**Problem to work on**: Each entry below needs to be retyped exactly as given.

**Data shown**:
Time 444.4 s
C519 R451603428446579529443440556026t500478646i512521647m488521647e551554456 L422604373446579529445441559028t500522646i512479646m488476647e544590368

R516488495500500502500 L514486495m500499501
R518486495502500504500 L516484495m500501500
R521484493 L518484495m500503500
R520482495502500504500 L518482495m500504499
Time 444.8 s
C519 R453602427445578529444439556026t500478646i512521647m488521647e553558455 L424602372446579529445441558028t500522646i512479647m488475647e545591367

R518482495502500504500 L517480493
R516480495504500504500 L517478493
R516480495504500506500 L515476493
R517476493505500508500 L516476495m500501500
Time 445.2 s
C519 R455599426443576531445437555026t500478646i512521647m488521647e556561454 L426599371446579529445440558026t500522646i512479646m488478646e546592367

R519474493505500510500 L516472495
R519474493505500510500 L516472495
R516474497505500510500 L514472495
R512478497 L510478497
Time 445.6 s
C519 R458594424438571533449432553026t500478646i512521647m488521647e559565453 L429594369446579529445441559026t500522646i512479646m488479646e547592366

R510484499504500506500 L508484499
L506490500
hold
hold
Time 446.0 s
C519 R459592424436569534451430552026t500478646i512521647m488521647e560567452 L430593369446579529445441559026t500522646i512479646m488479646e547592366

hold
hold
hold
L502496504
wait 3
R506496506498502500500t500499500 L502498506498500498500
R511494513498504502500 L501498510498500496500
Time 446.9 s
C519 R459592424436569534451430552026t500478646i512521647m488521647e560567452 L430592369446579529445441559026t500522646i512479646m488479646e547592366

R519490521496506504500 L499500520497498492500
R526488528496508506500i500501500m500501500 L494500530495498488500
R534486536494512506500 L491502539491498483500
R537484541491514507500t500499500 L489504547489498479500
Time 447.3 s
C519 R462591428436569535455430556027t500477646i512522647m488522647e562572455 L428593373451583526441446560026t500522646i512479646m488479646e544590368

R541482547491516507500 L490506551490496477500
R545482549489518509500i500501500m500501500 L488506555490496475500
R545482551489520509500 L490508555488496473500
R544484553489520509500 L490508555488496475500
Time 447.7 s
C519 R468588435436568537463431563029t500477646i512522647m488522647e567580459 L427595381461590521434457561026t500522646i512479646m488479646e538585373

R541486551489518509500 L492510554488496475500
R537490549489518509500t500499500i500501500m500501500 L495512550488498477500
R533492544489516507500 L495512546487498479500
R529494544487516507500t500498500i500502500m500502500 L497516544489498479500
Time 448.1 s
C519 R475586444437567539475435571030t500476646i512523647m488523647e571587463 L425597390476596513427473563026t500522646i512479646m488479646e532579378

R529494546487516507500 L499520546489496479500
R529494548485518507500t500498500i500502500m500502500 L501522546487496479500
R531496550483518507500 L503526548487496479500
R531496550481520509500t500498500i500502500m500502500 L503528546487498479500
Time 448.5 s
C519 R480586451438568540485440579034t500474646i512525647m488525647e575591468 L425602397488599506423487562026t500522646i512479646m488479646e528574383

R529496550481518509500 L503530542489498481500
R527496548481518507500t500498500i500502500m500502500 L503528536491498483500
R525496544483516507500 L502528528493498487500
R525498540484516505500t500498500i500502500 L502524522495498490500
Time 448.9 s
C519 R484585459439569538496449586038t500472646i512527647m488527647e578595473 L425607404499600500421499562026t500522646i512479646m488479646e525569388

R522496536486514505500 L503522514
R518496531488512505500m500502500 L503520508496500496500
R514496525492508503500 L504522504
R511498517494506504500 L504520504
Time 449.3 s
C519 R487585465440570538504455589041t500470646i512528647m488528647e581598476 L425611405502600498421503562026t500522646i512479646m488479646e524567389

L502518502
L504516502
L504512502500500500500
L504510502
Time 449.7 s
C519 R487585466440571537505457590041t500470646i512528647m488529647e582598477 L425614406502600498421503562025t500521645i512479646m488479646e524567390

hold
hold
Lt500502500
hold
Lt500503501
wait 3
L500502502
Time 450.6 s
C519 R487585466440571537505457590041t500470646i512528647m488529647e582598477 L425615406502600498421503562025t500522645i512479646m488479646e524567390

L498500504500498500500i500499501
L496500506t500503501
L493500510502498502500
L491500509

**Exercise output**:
Time 444.4 s
C519 R451603428446579529443440556026t500478646i512521647m488521647e551554456 L422604373446579529445441559028t500522646i512479646m488476647e544590368

R516488495500500502500 L514486495m500499501
R518486495502500504500 L516484495m500501500
R521484493 L518484495m500503500
R520482495502500504500 L518482495m500504499
Time 444.8 s
C519 R453602427445578529444439556026t500478646i512521647m488521647e553558455 L424602372446579529445441558028t500522646i512479647m488475647e545591367

R518482495502500504500 L517480493
R516480495504500504500 L517478493
R516480495504500506500 L515476493
R517476493505500508500 L516476495m500501500
Time 445.2 s
C519 R455599426443576531445437555026t500478646i512521647m488521647e556561454 L426599371446579529445440558026t500522646i512479646m488478646e546592367

R519474493505500510500 L516472495
R519474493505500510500 L516472495
R516474497505500510500 L514472495
R512478497 L510478497
Time 445.6 s
C519 R458594424438571533449432553026t500478646i512521647m488521647e559565453 L429594369446579529445441559026t500522646i512479646m488479646e547592366

R510484499504500506500 L508484499
L506490500
hold
hold
Time 446.0 s
C519 R459592424436569534451430552026t500478646i512521647m488521647e560567452 L430593369446579529445441559026t500522646i512479646m488479646e547592366

hold
hold
hold
L502496504
wait 3
R506496506498502500500t500499500 L502498506498500498500
R511494513498504502500 L501498510498500496500
Time 446.9 s
C519 R459592424436569534451430552026t500478646i512521647m488521647e560567452 L430592369446579529445441559026t500522646i512479646m488479646e547592366

R519490521496506504500 L499500520497498492500
R526488528496508506500i500501500m500501500 L494500530495498488500
R534486536494512506500 L491502539491498483500
R537484541491514507500t500499500 L489504547489498479500
Time 447.3 s
C519 R462591428436569535455430556027t500477646i512522647m488522647e562572455 L428593373451583526441446560026t500522646i512479646m488479646e544590368

R541482547491516507500 L490506551490496477500
R545482549489518509500i500501500m500501500 L488506555490496475500
R545482551489520509500 L490508555488496473500
R544484553489520509500 L490508555488496475500
Time 447.7 s
C519 R468588435436568537463431563029t500477646i512522647m488522647e567580459 L427595381461590521434457561026t500522646i512479646m488479646e538585373

R541486551489518509500 L492510554488496475500
R537490549489518509500t500499500i500501500m500501500 L495512550488498477500
R533492544489516507500 L495512546487498479500
R529494544487516507500t500498500i500502500m500502500 L497516544489498479500
Time 448.1 s
C519 R475586444437567539475435571030t500476646i512523647m488523647e571587463 L425597390476596513427473563026t500522646i512479646m488479646e532579378

R529494546487516507500 L499520546489496479500
R529494548485518507500t500498500i500502500m500502500 L501522546487496479500
R531496550483518507500 L503526548487496479500
R531496550481520509500t500498500i500502500m500502500 L503528546487498479500
Time 448.5 s
C519 R480586451438568540485440579034t500474646i512525647m488525647e575591468 L425602397488599506423487562026t500522646i512479646m488479646e528574383

R529496550481518509500 L503530542489498481500
R527496548481518507500t500498500i500502500m500502500 L503528536491498483500
R525496544483516507500 L502528528493498487500
R525498540484516505500t500498500i500502500 L502524522495498490500
Time 448.9 s
C519 R484585459439569538496449586038t500472646i512527647m488527647e578595473 L425607404499600500421499562026t500522646i512479646m488479646e525569388

R522496536486514505500 L503522514
R518496531488512505500m500502500 L503520508496500496500
R514496525492508503500 L504522504
R511498517494506504500 L504520504
Time 449.3 s
C519 R487585465440570538504455589041t500470646i512528647m488528647e581598476 L425611405502600498421503562026t500522646i512479646m488479646e524567389

L502518502
L504516502
L504512502500500500500
L504510502
Time 449.7 s
C519 R487585466440571537505457590041t500470646i512528647m488529647e582598477 L425614406502600498421503562025t500521645i512479646m488479646e524567390

hold
hold
Lt500502500
hold
Lt500503501
wait 3
L500502502
Time 450.6 s
C519 R487585466440571537505457590041t500470646i512528647m488529647e582598477 L425615406502600498421503562025t500522645i512479646m488479646e524567390

L498500504500498500500i500499501
L496500506t500503501
L493500510502498502500
L491500509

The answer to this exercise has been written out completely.